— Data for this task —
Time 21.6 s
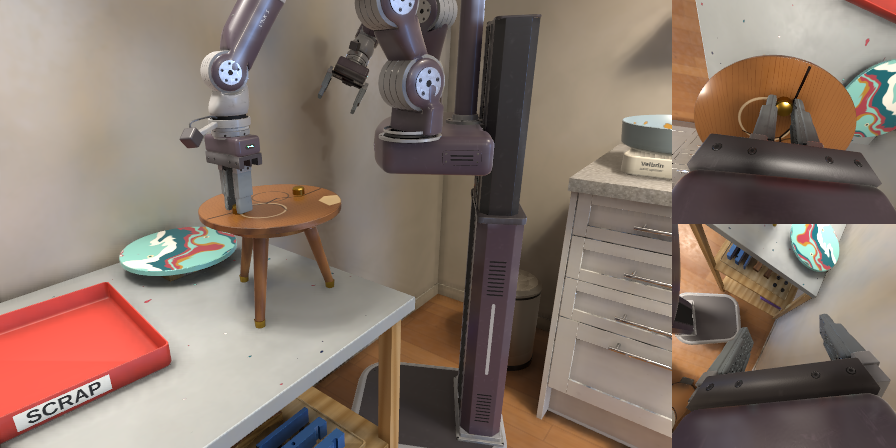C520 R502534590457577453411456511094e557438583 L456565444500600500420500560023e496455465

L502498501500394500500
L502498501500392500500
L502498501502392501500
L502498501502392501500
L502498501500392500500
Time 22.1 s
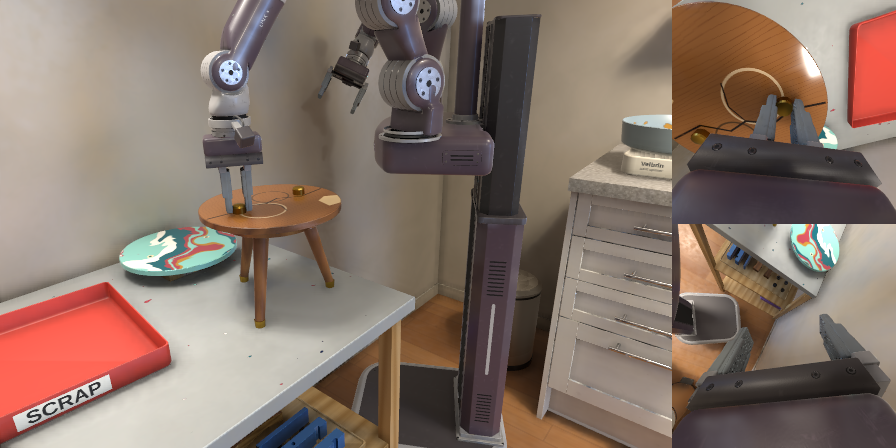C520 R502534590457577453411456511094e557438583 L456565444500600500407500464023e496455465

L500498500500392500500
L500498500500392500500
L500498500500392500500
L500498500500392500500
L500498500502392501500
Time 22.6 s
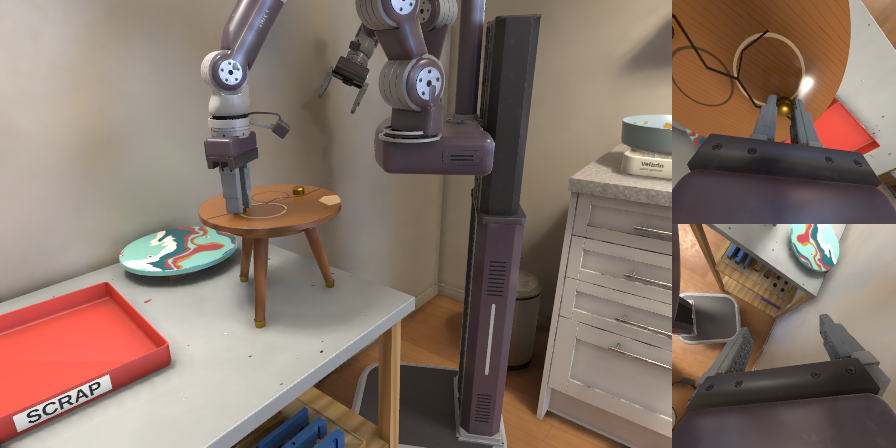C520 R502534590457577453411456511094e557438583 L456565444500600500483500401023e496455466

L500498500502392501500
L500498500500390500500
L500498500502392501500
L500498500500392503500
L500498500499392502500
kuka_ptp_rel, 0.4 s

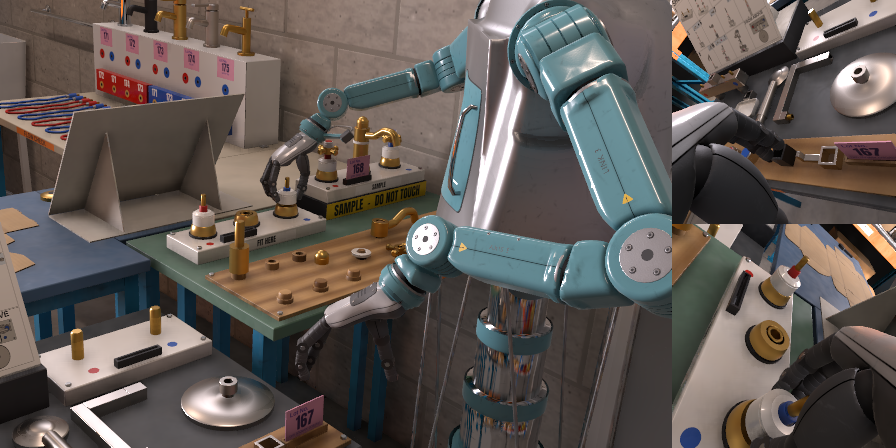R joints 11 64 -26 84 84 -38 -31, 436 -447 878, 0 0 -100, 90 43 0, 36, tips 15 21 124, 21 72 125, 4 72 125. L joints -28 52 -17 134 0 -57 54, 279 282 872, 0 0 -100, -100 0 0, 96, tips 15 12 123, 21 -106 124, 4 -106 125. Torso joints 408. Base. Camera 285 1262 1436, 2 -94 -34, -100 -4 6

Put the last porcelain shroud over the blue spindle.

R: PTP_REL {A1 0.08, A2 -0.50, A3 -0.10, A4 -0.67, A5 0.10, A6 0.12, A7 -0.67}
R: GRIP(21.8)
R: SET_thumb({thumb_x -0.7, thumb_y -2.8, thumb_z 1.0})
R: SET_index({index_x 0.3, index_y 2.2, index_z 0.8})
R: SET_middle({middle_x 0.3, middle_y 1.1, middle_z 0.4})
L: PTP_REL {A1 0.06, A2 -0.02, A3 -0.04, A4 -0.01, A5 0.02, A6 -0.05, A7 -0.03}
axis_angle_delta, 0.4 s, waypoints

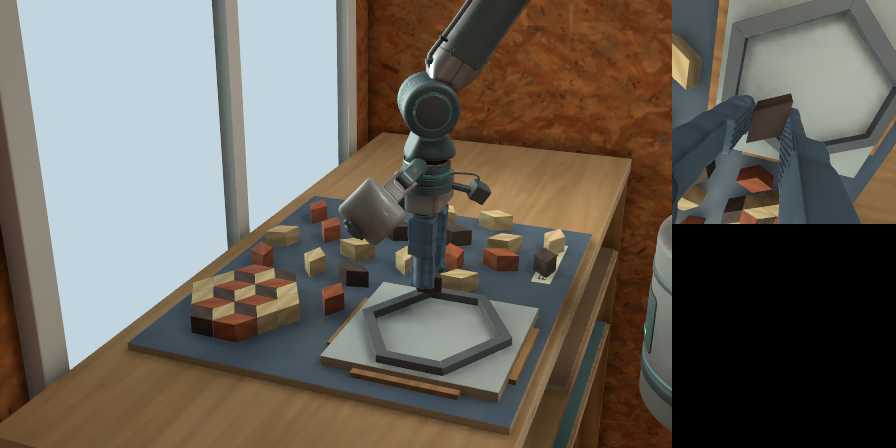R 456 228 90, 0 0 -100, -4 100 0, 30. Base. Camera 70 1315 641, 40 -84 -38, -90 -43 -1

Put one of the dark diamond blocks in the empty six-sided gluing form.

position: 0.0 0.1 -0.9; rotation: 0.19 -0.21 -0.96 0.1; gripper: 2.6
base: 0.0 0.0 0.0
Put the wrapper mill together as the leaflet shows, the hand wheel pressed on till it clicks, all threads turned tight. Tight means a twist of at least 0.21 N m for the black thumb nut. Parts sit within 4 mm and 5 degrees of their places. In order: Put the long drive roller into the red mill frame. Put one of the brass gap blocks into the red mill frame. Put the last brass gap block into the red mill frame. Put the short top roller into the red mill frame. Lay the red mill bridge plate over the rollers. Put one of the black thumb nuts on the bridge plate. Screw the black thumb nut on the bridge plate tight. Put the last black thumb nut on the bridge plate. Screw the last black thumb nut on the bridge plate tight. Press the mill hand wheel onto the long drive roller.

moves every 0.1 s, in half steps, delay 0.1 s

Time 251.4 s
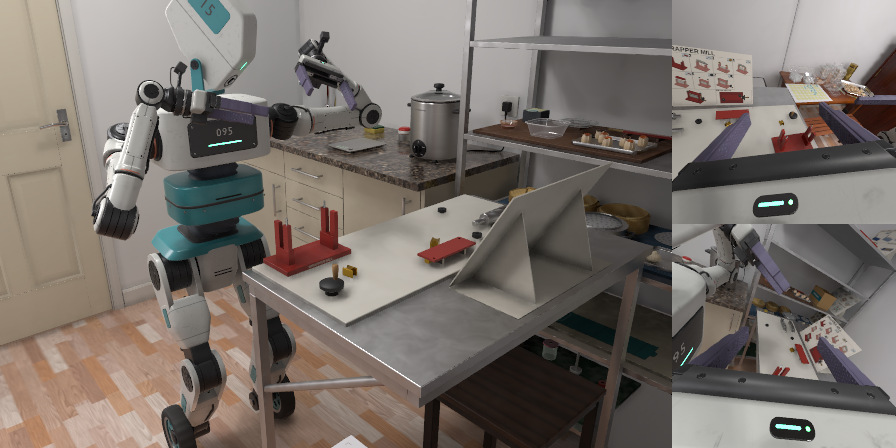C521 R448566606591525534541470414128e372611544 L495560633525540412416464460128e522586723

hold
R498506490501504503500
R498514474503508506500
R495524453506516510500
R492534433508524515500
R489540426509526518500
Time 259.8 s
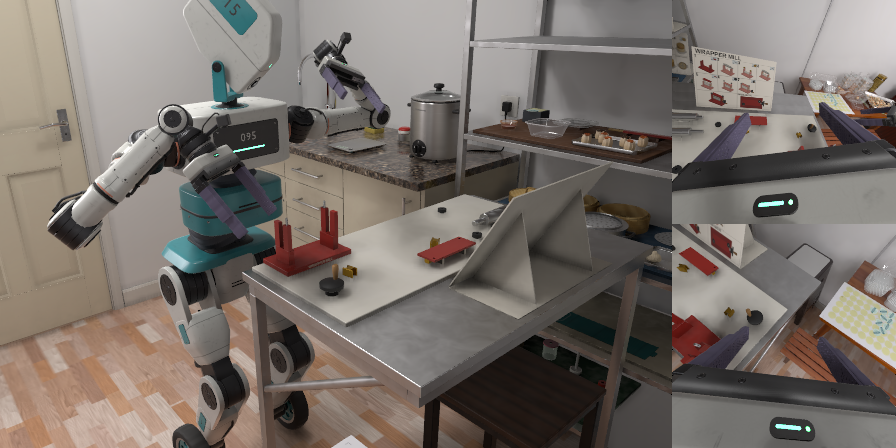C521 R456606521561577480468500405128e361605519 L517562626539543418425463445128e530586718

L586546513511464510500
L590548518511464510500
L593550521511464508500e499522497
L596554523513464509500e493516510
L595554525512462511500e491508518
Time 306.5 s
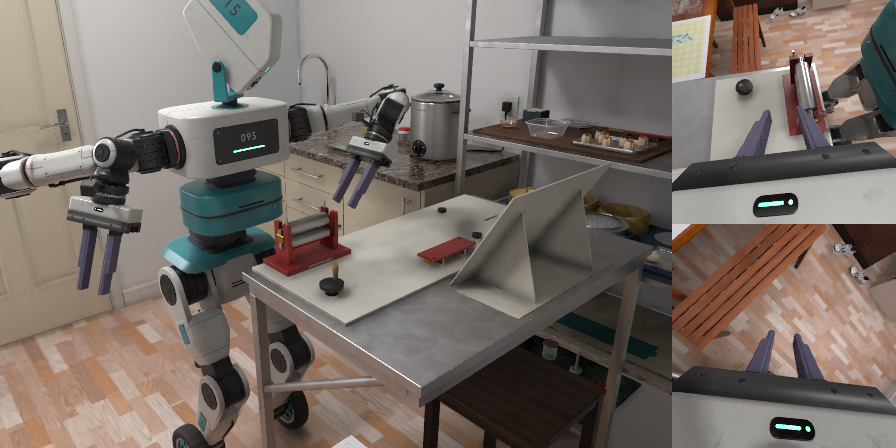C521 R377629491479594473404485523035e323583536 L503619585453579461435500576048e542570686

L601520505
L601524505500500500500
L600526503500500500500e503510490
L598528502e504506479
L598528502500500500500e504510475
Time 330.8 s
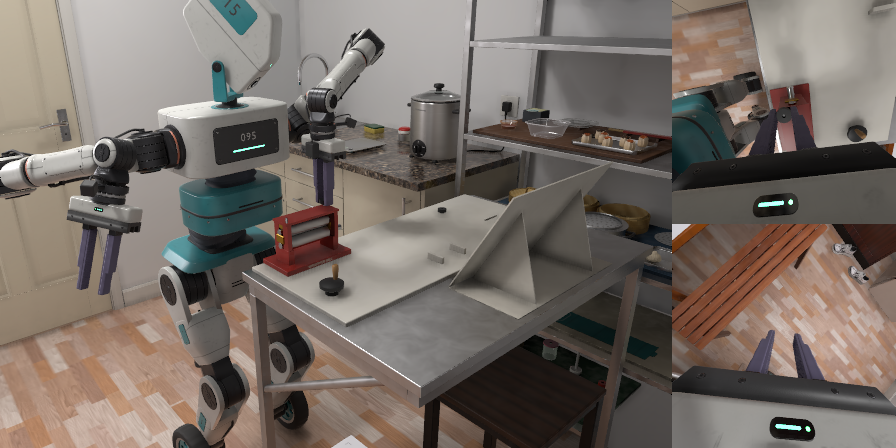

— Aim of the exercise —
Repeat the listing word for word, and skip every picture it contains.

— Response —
Time 21.6 s
C520 R502534590457577453411456511094e557438583 L456565444500600500420500560023e496455465

L502498501500394500500
L502498501500392500500
L502498501502392501500
L502498501502392501500
L502498501500392500500
Time 22.1 s
C520 R502534590457577453411456511094e557438583 L456565444500600500407500464023e496455465

L500498500500392500500
L500498500500392500500
L500498500500392500500
L500498500500392500500
L500498500502392501500
Time 22.6 s
C520 R502534590457577453411456511094e557438583 L456565444500600500483500401023e496455466

L500498500502392501500
L500498500500390500500
L500498500502392501500
L500498500500392503500
L500498500499392502500
kuka_ptp_rel, 0.4 s

R joints 11 64 -26 84 84 -38 -31, 436 -447 878, 0 0 -100, 90 43 0, 36, tips 15 21 124, 21 72 125, 4 72 125. L joints -28 52 -17 134 0 -57 54, 279 282 872, 0 0 -100, -100 0 0, 96, tips 15 12 123, 21 -106 124, 4 -106 125. Torso joints 408. Base. Camera 285 1262 1436, 2 -94 -34, -100 -4 6

Put the last porcelain shroud over the blue spindle.

R: PTP_REL {A1 0.08, A2 -0.50, A3 -0.10, A4 -0.67, A5 0.10, A6 0.12, A7 -0.67}
R: GRIP(21.8)
R: SET_thumb({thumb_x -0.7, thumb_y -2.8, thumb_z 1.0})
R: SET_index({index_x 0.3, index_y 2.2, index_z 0.8})
R: SET_middle({middle_x 0.3, middle_y 1.1, middle_z 0.4})
L: PTP_REL {A1 0.06, A2 -0.02, A3 -0.04, A4 -0.01, A5 0.02, A6 -0.05, A7 -0.03}
axis_angle_delta, 0.4 s, waypoints

R 456 228 90, 0 0 -100, -4 100 0, 30. Base. Camera 70 1315 641, 40 -84 -38, -90 -43 -1

Put one of the dark diamond blocks in the empty six-sided gluing form.

position: 0.0 0.1 -0.9; rotation: 0.19 -0.21 -0.96 0.1; gripper: 2.6
base: 0.0 0.0 0.0
Put the wrapper mill together as the leaflet shows, the hand wheel pressed on till it clicks, all threads turned tight. Tight means a twist of at least 0.21 N m for the black thumb nut. Parts sit within 4 mm and 5 degrees of their places. In order: Put the long drive roller into the red mill frame. Put one of the brass gap blocks into the red mill frame. Put the last brass gap block into the red mill frame. Put the short top roller into the red mill frame. Lay the red mill bridge plate over the rollers. Put one of the black thumb nuts on the bridge plate. Screw the black thumb nut on the bridge plate tight. Put the last black thumb nut on the bridge plate. Screw the last black thumb nut on the bridge plate tight. Press the mill hand wheel onto the long drive roller.

moves every 0.1 s, in half steps, delay 0.1 s

Time 251.4 s
C521 R448566606591525534541470414128e372611544 L495560633525540412416464460128e522586723

hold
R498506490501504503500
R498514474503508506500
R495524453506516510500
R492534433508524515500
R489540426509526518500
Time 259.8 s
C521 R456606521561577480468500405128e361605519 L517562626539543418425463445128e530586718

L586546513511464510500
L590548518511464510500
L593550521511464508500e499522497
L596554523513464509500e493516510
L595554525512462511500e491508518
Time 306.5 s
C521 R377629491479594473404485523035e323583536 L503619585453579461435500576048e542570686

L601520505
L601524505500500500500
L600526503500500500500e503510490
L598528502e504506479
L598528502500500500500e504510475
Time 330.8 s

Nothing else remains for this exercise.